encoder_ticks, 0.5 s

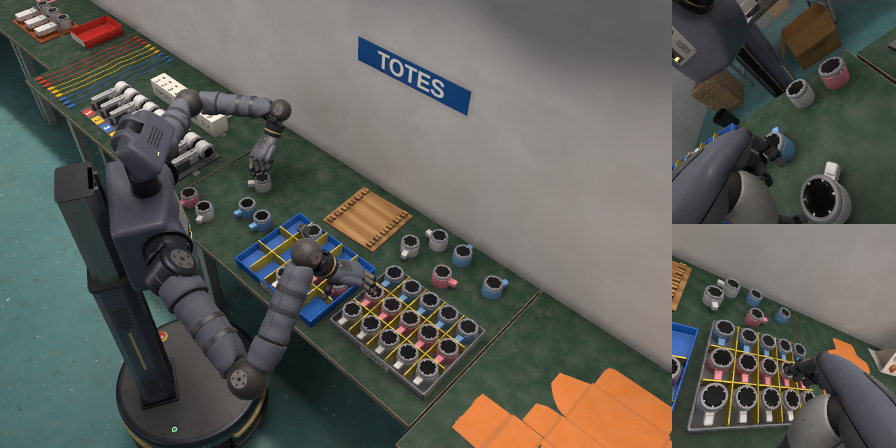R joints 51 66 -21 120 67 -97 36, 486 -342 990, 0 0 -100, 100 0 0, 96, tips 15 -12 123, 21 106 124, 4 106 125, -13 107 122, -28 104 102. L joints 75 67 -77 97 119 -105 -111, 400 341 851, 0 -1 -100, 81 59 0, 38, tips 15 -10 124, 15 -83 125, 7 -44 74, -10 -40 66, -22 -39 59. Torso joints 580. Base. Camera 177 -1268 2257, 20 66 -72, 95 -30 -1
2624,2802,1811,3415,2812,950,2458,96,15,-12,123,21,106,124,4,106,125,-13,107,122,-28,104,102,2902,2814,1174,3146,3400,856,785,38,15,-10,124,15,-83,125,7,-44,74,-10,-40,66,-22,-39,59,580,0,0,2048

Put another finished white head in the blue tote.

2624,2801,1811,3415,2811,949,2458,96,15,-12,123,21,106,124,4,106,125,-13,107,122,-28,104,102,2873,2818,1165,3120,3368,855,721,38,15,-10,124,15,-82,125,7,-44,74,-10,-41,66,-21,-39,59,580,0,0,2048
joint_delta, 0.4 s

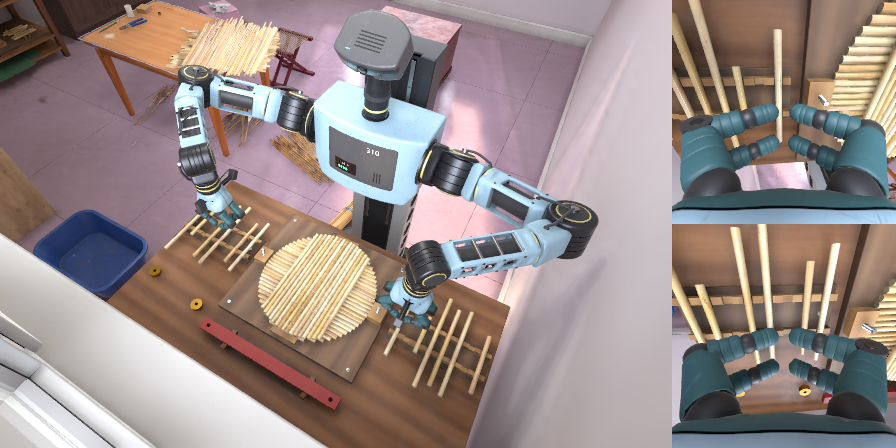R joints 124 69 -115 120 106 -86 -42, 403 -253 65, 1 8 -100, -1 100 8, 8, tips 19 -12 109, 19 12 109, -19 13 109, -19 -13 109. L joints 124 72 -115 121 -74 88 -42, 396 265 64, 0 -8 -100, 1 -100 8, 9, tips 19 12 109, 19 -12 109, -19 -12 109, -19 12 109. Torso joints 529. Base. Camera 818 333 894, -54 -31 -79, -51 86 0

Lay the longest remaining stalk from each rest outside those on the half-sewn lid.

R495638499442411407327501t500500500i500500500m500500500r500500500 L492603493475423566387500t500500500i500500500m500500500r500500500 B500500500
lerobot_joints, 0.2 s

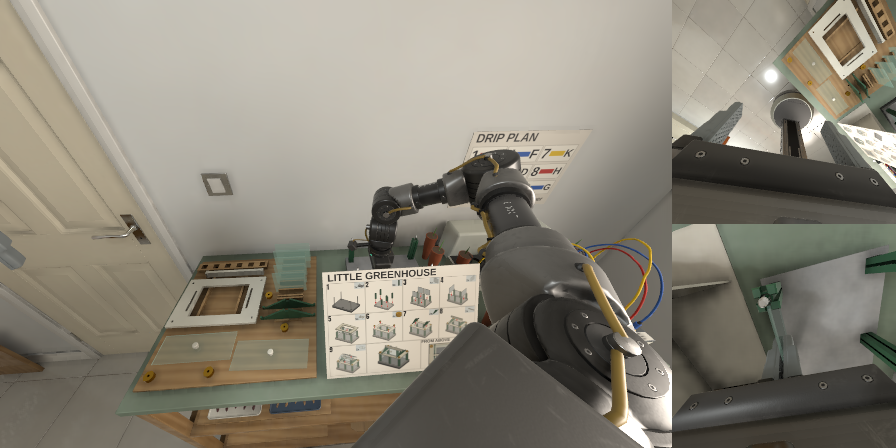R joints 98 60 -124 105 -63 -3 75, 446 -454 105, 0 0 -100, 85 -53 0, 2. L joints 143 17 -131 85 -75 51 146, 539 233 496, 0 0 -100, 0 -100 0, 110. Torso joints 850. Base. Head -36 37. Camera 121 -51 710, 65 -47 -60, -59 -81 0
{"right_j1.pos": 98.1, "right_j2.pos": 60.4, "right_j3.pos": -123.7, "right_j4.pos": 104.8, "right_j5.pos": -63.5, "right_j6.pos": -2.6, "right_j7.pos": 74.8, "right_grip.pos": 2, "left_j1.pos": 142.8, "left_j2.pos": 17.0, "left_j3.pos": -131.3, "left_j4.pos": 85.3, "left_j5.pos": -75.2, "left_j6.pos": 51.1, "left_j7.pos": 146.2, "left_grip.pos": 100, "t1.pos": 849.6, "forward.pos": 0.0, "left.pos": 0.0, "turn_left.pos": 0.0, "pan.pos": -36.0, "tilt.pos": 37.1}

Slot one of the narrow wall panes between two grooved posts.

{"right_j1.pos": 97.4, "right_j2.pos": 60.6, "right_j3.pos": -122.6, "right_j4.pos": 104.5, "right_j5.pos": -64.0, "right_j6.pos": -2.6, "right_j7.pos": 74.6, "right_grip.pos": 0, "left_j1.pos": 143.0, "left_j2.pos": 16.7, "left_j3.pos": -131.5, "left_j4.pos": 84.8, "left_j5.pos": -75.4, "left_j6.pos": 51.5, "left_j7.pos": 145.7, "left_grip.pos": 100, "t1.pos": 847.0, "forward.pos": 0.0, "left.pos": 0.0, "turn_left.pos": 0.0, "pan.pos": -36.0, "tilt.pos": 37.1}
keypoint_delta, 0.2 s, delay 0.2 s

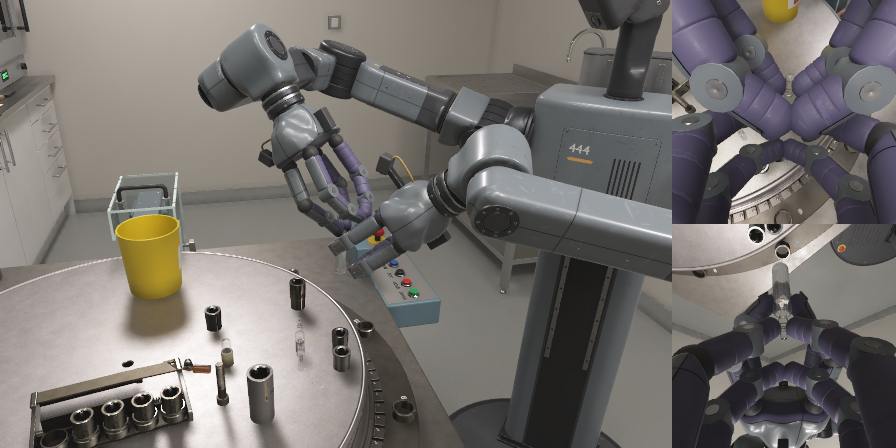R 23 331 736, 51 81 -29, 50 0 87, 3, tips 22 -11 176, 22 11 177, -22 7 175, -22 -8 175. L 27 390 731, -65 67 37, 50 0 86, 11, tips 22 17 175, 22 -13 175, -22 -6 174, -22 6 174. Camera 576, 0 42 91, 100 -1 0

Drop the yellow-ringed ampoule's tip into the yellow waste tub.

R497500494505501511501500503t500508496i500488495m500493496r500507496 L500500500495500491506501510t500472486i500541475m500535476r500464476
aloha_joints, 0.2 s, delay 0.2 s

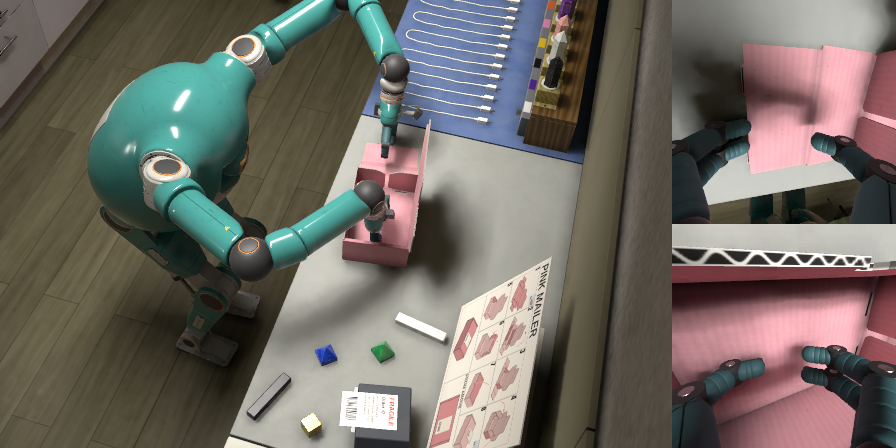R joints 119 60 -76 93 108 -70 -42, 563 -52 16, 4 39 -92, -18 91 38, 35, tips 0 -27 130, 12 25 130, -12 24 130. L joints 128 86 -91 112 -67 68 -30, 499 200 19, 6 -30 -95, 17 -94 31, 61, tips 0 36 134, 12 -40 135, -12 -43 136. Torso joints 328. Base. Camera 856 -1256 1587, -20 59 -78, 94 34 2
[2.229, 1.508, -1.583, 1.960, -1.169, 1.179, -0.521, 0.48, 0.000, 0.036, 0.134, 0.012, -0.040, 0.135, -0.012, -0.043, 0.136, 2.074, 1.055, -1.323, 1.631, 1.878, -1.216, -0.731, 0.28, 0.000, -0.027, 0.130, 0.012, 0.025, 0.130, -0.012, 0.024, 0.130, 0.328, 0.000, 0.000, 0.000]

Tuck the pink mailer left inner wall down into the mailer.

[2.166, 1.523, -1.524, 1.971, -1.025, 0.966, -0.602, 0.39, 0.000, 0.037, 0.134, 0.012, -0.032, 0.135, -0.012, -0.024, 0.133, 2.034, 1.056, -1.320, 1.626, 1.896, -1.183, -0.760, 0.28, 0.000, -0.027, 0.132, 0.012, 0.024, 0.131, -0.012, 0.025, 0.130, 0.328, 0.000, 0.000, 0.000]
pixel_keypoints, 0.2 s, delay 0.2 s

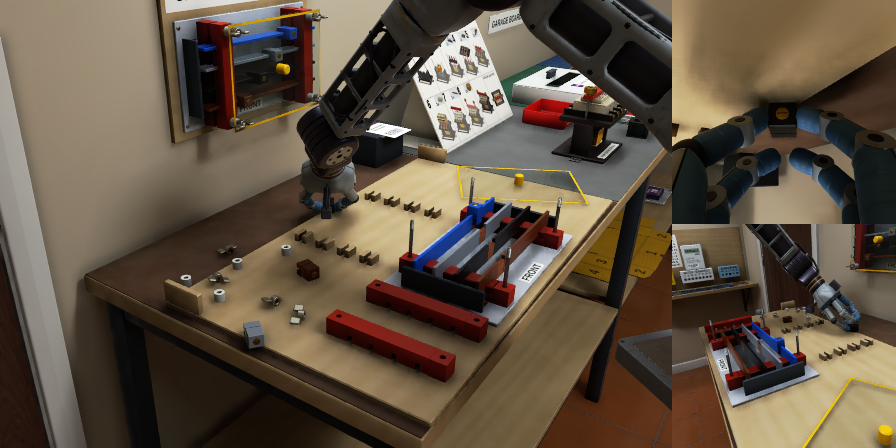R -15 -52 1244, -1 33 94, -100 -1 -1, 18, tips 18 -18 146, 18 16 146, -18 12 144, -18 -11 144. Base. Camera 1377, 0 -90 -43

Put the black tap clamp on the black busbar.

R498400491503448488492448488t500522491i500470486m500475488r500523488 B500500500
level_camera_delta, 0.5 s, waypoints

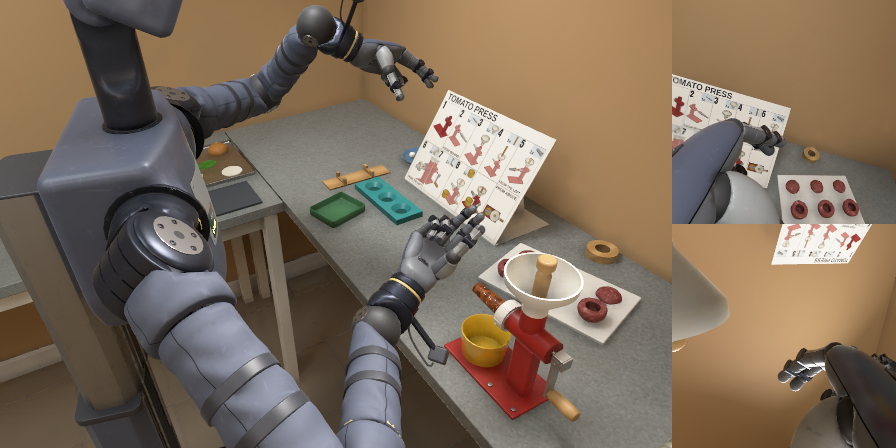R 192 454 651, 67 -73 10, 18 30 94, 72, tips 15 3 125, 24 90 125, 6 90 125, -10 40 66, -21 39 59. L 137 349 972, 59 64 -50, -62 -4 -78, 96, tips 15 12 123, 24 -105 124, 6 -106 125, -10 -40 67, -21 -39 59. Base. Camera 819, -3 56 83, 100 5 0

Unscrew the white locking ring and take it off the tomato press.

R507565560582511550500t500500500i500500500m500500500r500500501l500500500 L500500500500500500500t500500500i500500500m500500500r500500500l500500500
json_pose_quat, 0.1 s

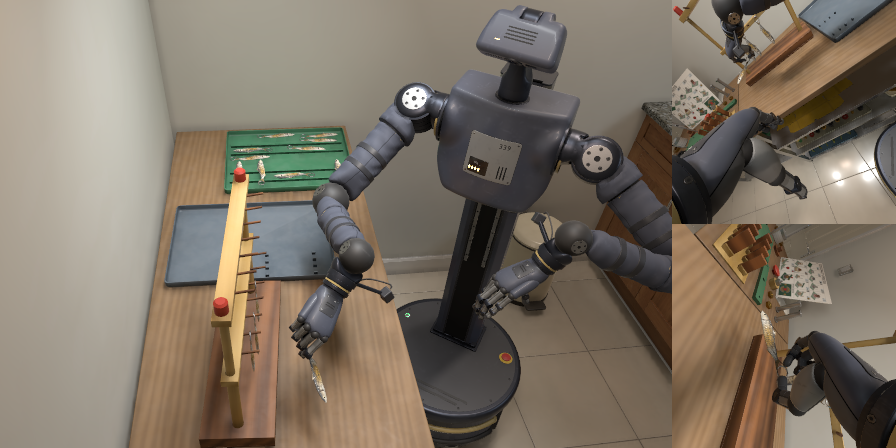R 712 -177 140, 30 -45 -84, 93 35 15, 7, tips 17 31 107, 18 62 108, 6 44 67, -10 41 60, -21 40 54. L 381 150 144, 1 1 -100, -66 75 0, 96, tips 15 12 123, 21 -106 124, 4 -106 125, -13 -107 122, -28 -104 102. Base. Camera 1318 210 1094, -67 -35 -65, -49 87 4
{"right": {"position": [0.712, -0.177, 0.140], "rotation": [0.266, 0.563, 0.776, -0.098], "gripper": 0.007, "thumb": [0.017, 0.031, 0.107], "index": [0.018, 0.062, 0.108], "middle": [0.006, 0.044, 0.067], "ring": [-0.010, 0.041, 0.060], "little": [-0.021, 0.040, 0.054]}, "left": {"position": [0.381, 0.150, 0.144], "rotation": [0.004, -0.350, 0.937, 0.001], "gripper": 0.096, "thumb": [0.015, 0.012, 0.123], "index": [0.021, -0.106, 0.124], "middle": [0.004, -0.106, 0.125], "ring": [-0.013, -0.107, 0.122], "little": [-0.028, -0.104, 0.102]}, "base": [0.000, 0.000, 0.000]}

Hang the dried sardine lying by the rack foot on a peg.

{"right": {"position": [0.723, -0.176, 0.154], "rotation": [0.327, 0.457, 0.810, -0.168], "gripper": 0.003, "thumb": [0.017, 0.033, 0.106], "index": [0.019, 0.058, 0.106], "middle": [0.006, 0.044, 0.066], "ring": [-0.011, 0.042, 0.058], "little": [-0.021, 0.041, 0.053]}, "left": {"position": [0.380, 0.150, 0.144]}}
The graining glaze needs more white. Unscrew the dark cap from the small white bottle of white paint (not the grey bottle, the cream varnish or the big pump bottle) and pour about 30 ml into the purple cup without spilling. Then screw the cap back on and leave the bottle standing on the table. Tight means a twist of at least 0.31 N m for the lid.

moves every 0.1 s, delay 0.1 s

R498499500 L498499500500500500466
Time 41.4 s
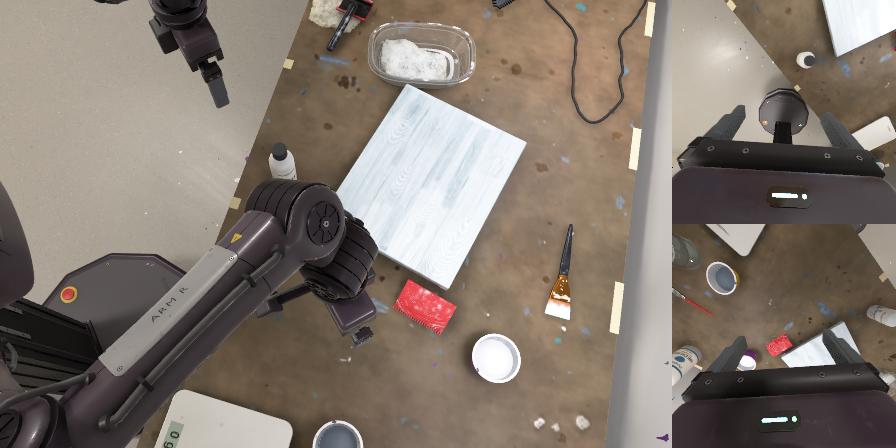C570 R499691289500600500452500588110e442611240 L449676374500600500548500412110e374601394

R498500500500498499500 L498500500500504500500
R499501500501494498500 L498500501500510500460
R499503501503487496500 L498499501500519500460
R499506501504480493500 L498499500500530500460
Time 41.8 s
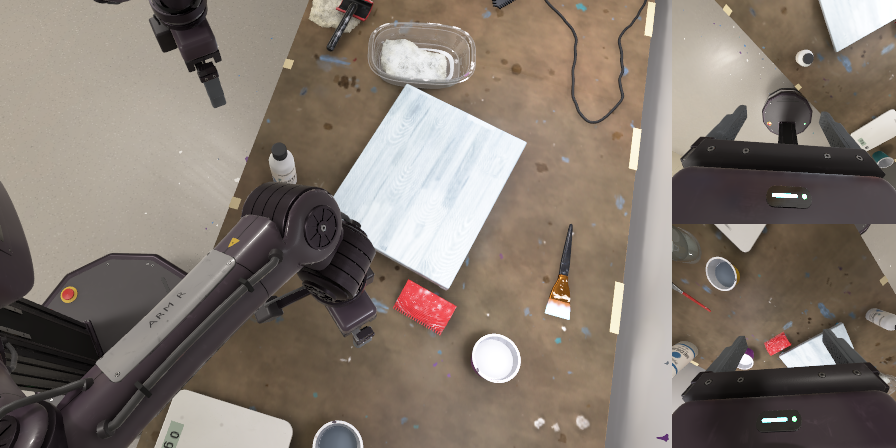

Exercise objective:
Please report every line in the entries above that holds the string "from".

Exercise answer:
Lay the longest remaining stalk from each rest outside those on the half-sewn lid.
The graining glaze needs more white. Unscrew the dark cap from the small white bottle of white paint (not the grey bottle, the cream varnish or the big pump bottle) and pour about 30 ml into the purple cup without spilling. Then screw the cap back on and leave the bottle standing on the table. Tight means a twist of at least 0.31 N m for the lid.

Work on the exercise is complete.